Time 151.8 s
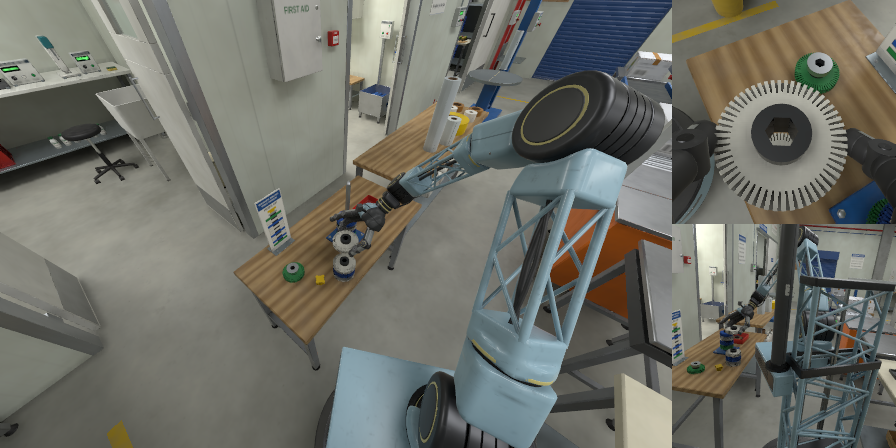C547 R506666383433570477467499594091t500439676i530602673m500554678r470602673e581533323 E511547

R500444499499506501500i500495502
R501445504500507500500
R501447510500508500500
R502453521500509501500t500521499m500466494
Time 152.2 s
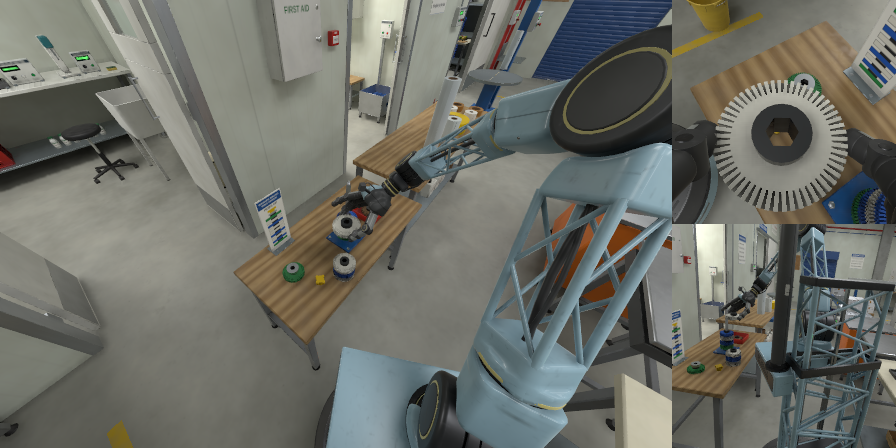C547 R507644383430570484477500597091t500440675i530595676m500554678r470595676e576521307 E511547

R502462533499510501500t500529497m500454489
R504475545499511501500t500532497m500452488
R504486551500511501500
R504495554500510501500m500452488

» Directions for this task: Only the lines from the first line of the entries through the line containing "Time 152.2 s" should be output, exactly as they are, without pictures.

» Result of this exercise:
Time 151.8 s
C547 R506666383433570477467499594091t500439676i530602673m500554678r470602673e581533323 E511547

R500444499499506501500i500495502
R501445504500507500500
R501447510500508500500
R502453521500509501500t500521499m500466494
Time 152.2 s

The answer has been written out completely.